Ils ont modifié ce modèle pour qu'il puisse transformer les images de la même manière, mais d'une manière plus flexible qui ne nécessite pas de savoir à l'avance où la personne ou l'IA pointera son regard.
« Cela nous permet de modéliser fidèlement la vision périphérique de la même manière que dans la recherche sur la vision humaine », explique Harrington.
Les chercheurs ont utilisé cette technique modifiée pour générer un énorme ensemble de données d’images transformées qui semblent plus texturées dans certaines zones, pour représenter la perte de détails qui se produit lorsqu’un humain regarde plus loin en périphérie.
Ils ont ensuite utilisé l’ensemble de données pour entraîner plusieurs modèles de vision par ordinateur et comparé leurs performances à celles des humains sur une tâche de détection d’objets.
« Nous avons dû être très intelligents dans la manière dont nous avons mis en place l’expérience afin de pouvoir également la tester dans les modèles d’apprentissage automatique. Nous ne voulions pas avoir à recycler les modèles sur une tâche de jouet qu'ils n'étaient pas censés accomplir », dit-elle.
Des performances particulières
Les humains et les modèles ont vu des paires d'images transformées identiques, sauf qu'une image avait un objet cible situé en périphérie. Ensuite, chaque participant devait choisir l’image avec l’objet cible.
« Une chose qui nous a vraiment surpris, c'est à quel point les gens étaient doués pour détecter les objets à leur périphérie. Nous avons parcouru au moins 10 séries d’images différentes qui étaient tout simplement trop faciles. Nous devions constamment utiliser des objets de plus en plus petits », ajoute Harrington.
Les chercheurs ont découvert que la formation de modèles à partir de zéro avec leur ensemble de données entraînait les plus grandes améliorations de performances, améliorant ainsi leur capacité à détecter et à reconnaître les objets. Le réglage fin d'un modèle avec leur ensemble de données, un processus qui implique de peaufiner un modèle pré-entraîné afin qu'il puisse effectuer une nouvelle tâche, a entraîné des gains de performances moindres.
Mais dans tous les cas, les machines n’étaient pas aussi performantes que les humains, et elles étaient particulièrement mauvaises pour détecter les objets situés à la périphérie la plus éloignée. Leurs performances ne suivaient pas non plus les mêmes schémas que celles des humains.
« Cela pourrait suggérer que les modèles n’utilisent pas le contexte de la même manière que les humains pour effectuer ces tâches de détection. La stratégie des modèles pourrait être différente », explique Harrington.
Les chercheurs prévoient de continuer à explorer ces différences, dans le but de trouver un modèle capable de prédire les performances humaines dans la périphérie visuelle. Cela pourrait permettre à des systèmes d’IA d’alerter les conducteurs sur des dangers qu’ils pourraient ne pas voir, par exemple. Ils espèrent également inspirer d’autres chercheurs à mener des études supplémentaires sur la vision par ordinateur avec leur ensemble de données accessible au public.

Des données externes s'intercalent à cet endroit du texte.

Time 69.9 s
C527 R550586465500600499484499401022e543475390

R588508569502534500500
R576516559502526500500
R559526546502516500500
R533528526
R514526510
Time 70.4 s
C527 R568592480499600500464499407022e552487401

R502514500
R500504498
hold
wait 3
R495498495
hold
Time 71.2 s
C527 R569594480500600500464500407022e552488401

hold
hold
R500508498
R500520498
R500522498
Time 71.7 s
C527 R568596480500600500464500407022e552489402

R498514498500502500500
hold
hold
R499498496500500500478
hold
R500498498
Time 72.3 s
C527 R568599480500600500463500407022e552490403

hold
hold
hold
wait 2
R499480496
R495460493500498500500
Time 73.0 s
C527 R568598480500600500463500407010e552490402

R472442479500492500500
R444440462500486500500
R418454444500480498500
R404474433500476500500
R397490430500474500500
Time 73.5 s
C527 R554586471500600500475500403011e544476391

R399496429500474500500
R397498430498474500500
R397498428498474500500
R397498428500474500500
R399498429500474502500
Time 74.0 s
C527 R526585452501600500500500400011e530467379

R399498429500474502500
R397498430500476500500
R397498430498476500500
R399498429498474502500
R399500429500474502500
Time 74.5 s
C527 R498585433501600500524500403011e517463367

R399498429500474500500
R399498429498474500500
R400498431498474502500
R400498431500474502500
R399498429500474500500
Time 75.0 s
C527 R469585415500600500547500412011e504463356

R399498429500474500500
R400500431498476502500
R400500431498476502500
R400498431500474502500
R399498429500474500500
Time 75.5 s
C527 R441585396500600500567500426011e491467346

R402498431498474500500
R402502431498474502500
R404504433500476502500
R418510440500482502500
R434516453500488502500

« Ce travail est important car il contribue à notre compréhension que la vision humaine en périphérie ne doit pas être considérée comme une simple vision appauvrie en raison des limites du nombre de photorécepteurs dont nous disposons, mais plutôt comme une représentation optimisée pour que nous puissions effectuer des tâches réelles. -conséquence mondiale », explique Justin Gardner, professeur agrégé au département de psychologie de l'université de Stanford qui n'a pas participé à ce travail. « De plus, les travaux montrent que les modèles de réseaux neuronaux, malgré leurs progrès ces dernières années, sont incapables d’égaler les performances humaines à cet égard, ce qui devrait conduire à davantage de recherches sur l’IA pour tirer les leçons des neurosciences de la vision humaine. Ces recherches futures seront grandement facilitées par la base de données d’images fournies par les auteurs pour imiter la vision humaine périphérique.
Ce travail est soutenu, en partie, par le Toyota Research Institute et la bourse MIT CSAIL METEOR.